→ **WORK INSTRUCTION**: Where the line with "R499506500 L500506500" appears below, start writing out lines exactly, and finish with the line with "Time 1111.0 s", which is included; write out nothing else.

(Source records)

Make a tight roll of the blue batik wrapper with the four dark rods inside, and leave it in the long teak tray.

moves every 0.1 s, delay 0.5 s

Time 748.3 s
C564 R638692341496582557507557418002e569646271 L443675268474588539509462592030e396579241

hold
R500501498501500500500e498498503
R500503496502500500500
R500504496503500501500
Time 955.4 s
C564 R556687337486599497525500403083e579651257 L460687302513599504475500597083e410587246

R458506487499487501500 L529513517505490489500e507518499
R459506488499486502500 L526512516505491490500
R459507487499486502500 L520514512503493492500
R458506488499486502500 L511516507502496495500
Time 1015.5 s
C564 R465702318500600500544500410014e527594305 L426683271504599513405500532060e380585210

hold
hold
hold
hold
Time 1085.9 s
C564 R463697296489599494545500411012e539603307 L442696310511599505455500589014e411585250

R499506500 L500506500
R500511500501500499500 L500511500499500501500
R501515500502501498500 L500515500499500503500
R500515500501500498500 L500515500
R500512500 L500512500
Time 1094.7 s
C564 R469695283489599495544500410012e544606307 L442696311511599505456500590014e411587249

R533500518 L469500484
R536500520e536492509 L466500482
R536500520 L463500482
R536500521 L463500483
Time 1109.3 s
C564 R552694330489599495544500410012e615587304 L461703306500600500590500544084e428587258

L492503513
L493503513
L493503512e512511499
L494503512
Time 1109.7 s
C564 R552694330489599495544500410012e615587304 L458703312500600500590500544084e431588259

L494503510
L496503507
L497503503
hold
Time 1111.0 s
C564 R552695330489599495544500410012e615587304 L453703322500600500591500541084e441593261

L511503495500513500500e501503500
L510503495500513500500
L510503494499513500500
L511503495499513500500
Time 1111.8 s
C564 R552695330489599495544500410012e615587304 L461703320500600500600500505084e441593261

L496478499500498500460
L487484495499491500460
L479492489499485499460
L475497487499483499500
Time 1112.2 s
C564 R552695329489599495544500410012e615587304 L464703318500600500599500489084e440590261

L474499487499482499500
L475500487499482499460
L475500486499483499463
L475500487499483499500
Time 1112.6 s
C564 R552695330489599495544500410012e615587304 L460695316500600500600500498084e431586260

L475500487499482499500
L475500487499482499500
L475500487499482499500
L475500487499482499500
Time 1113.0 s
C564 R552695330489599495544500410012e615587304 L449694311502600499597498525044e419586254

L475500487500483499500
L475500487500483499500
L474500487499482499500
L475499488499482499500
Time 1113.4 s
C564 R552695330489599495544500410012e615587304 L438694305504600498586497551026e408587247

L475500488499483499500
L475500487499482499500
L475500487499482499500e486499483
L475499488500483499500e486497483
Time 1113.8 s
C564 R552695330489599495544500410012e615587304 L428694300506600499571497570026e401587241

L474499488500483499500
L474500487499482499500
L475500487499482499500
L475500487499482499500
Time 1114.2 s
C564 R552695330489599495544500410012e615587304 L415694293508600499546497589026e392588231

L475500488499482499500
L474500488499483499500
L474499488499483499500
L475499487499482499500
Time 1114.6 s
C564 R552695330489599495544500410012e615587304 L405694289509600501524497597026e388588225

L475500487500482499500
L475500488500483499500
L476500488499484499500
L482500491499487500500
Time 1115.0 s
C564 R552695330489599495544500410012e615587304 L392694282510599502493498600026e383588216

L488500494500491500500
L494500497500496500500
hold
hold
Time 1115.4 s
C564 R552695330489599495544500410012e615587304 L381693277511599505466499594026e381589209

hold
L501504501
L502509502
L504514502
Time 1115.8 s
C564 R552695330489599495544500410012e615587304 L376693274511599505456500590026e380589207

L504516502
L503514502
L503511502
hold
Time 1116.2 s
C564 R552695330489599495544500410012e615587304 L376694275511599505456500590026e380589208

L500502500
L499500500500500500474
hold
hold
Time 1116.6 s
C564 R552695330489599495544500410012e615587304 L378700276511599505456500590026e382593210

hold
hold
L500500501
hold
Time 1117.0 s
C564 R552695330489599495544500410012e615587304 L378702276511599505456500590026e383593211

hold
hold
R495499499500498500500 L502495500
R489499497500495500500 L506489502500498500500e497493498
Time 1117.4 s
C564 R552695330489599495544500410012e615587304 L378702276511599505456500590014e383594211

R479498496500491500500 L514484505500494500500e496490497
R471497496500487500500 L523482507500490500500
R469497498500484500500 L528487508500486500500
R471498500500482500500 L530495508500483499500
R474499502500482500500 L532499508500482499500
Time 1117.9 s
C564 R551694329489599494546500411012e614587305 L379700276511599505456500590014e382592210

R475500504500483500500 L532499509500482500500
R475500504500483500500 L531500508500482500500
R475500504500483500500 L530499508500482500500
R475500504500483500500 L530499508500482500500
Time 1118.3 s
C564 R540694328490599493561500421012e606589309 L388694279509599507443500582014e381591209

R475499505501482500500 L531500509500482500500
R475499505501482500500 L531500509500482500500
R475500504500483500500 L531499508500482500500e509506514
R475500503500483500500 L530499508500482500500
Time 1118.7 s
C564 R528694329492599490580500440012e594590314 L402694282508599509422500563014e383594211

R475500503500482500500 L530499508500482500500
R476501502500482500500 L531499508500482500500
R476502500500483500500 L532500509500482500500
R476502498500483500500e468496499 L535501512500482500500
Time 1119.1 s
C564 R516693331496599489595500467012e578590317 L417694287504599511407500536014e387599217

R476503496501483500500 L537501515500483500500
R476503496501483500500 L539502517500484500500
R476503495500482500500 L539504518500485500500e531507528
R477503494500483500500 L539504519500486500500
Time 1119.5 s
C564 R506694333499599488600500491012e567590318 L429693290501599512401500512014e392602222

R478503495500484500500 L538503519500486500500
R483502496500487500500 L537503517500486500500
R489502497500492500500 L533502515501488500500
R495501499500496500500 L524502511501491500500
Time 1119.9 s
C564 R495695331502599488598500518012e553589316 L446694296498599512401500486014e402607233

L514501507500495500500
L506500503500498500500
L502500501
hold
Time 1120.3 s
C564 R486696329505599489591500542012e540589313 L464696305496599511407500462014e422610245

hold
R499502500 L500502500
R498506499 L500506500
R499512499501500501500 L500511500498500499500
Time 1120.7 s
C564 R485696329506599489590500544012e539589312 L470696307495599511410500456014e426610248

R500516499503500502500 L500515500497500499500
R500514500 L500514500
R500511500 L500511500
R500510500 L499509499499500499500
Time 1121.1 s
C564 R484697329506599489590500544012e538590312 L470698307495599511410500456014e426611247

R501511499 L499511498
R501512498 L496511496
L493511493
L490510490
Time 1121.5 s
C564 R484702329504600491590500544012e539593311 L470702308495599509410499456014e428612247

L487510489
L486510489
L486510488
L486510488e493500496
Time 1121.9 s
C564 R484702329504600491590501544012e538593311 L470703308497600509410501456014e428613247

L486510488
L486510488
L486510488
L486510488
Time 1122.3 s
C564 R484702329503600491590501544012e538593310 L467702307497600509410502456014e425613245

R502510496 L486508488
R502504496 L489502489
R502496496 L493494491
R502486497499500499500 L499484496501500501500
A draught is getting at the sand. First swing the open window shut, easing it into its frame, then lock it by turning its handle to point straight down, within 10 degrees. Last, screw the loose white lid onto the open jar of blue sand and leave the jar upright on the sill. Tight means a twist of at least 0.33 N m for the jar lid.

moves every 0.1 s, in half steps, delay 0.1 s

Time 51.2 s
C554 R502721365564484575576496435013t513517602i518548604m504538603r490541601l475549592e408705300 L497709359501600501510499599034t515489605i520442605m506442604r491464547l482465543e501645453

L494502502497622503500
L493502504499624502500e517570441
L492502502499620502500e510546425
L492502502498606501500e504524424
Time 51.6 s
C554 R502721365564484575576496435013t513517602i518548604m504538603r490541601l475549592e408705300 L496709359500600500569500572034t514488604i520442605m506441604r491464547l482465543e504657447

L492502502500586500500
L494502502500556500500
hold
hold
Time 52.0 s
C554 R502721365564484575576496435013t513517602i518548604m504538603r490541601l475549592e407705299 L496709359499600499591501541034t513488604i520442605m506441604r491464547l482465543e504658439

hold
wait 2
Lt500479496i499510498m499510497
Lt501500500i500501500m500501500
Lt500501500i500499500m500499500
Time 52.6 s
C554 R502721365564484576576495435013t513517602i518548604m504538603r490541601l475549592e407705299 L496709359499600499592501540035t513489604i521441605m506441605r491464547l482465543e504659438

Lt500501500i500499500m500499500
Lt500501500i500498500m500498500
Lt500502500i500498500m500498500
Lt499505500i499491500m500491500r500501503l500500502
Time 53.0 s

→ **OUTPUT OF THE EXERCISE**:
R499506500 L500506500
R500511500501500499500 L500511500499500501500
R501515500502501498500 L500515500499500503500
R500515500501500498500 L500515500
R500512500 L500512500
Time 1094.7 s
C564 R469695283489599495544500410012e544606307 L442696311511599505456500590014e411587249

R533500518 L469500484
R536500520e536492509 L466500482
R536500520 L463500482
R536500521 L463500483
Time 1109.3 s
C564 R552694330489599495544500410012e615587304 L461703306500600500590500544084e428587258

L492503513
L493503513
L493503512e512511499
L494503512
Time 1109.7 s
C564 R552694330489599495544500410012e615587304 L458703312500600500590500544084e431588259

L494503510
L496503507
L497503503
hold
Time 1111.0 s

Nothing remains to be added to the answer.